I can only imagine what Father will make of this—of us. Of me helping, saving, enjoying being with the girl from the slums.

Wouldn’t be the first time I’ve disappointed him, and it certainly won’t be the last.

The Sight blinks, clearing his blurry eyes before disappearing into the night. I turn back towards Paedyn, her attention still fixed on the spot where the man once was. Then I look down at her exposed stomach, and the wound now completely stitched there.

I begin wrapping the remains of her large shirt over the wound and around her waist. Paedyn’s eyes follow my movements, tracking my hands and tracing my face.

“You never did answer my question,” I say far more casually than I currently feel.

“You’ll have to be more specific than that, Azer.”

“I asked who the hell did this to you.”

She laughs dismissively, turning her head from mine. “Oh, that question. It doesn’t matter.”

“If it doesn’t matter, then tell me.”

She shoots me an annoyed look before she sighs, giving in. “Ace. Happy now? He used his illusions to draw me in.” She’s suddenly pale again. “He made me see…things.”

I’ve never seen her look so haunted, and I’m shocked by how much I hate it. “Did you kill him?”

“No,” she says softly. “No, I didn’t kill him.”

We fall silent, and I run my hand over her crude bandage, making sure it’s secure as she stares at me. Then I hand her the water canteen before forcing her to choke down some burnt rabbit.

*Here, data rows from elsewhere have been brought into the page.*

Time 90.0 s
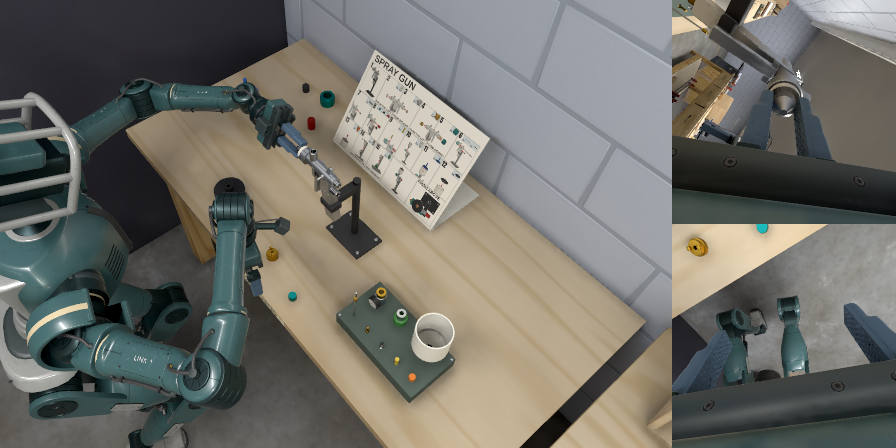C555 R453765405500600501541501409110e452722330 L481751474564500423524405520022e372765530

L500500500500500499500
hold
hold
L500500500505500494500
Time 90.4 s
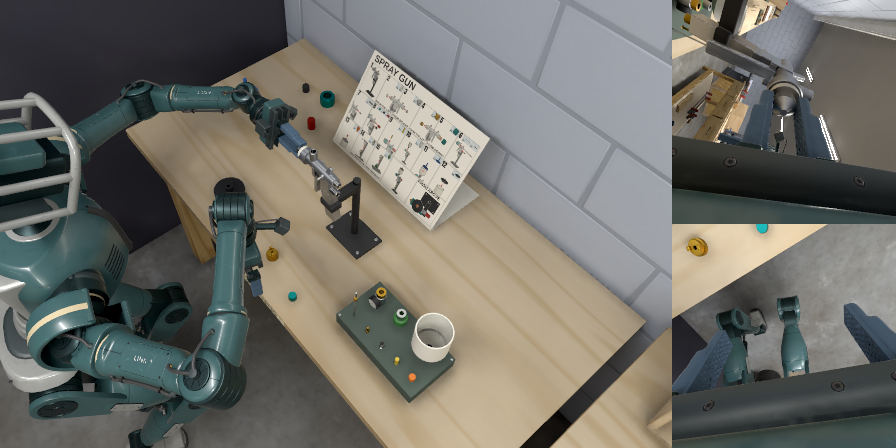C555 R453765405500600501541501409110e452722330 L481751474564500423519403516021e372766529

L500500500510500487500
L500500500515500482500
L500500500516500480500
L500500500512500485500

I busy myself around the small camp, and when I look back at Paedyn from where I stoke the flames of the dying fire, her lids are drooping, eyelashes fluttering with the promise of sleep. Then I catch her shiver slightly in the brisk, night breeze.

Well that just won’t do.

I kneel beside her, scooping her into my arms before pulling her off the ground and carrying her closer to the fire. She grunts groggily against my chest before I lay her down on the packed dirt, watching her chest rise and fall with steady breaths, so unlike the ragged, shallow ones she choked on earlier.

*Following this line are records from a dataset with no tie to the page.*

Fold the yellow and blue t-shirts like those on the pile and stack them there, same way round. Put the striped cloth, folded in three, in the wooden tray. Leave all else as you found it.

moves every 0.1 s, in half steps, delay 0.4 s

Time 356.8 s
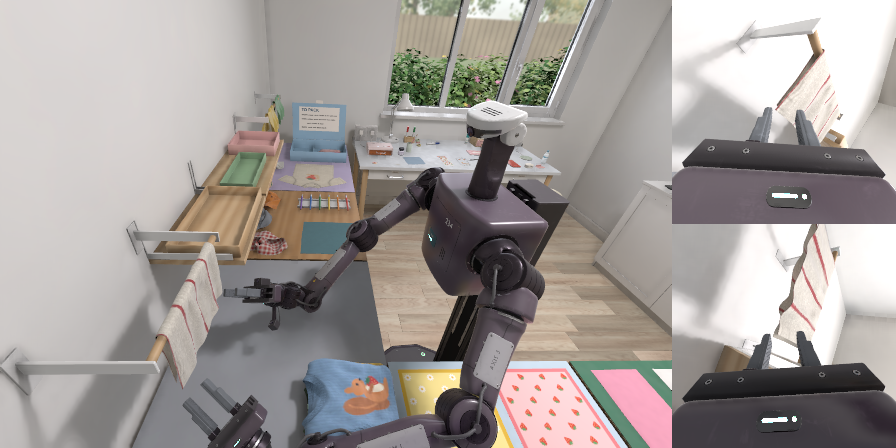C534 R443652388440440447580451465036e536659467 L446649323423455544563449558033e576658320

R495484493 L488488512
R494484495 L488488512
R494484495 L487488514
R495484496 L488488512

And then I sit there. I can’t seem to tear my eyes away as she drifts to sleep beside the fire, alive and breathing deeply. She shakes again, making me wish I had a blanket to offer her, had something to offer her. The truth of that thought hits me like a blow to the gut.

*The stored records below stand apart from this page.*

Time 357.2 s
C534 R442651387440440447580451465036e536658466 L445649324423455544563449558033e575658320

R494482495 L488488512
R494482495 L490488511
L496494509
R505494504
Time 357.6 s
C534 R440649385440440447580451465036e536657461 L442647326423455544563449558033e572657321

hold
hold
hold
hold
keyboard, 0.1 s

I have nothing to offer her.

I am wrong, so wrong for her. She is too brave, too bold, too bloody good for me. Maybe I could be a better man. Maybe I could be more like Kitt with his heart on his sleeve and happiness on display. Maybe the future Enforcer could break down a few walls, become a man who is more than the masks he wears around his people.

But ever since she discovered I was the prince and declared us enemies, I’ve played along, not wanting to be outdone. And it’s fun. It’s a distraction for the both of us, the toying and teasing with one another.

But now?

If I am to be her enemy, I want it to be because she loathes herself for wanting me.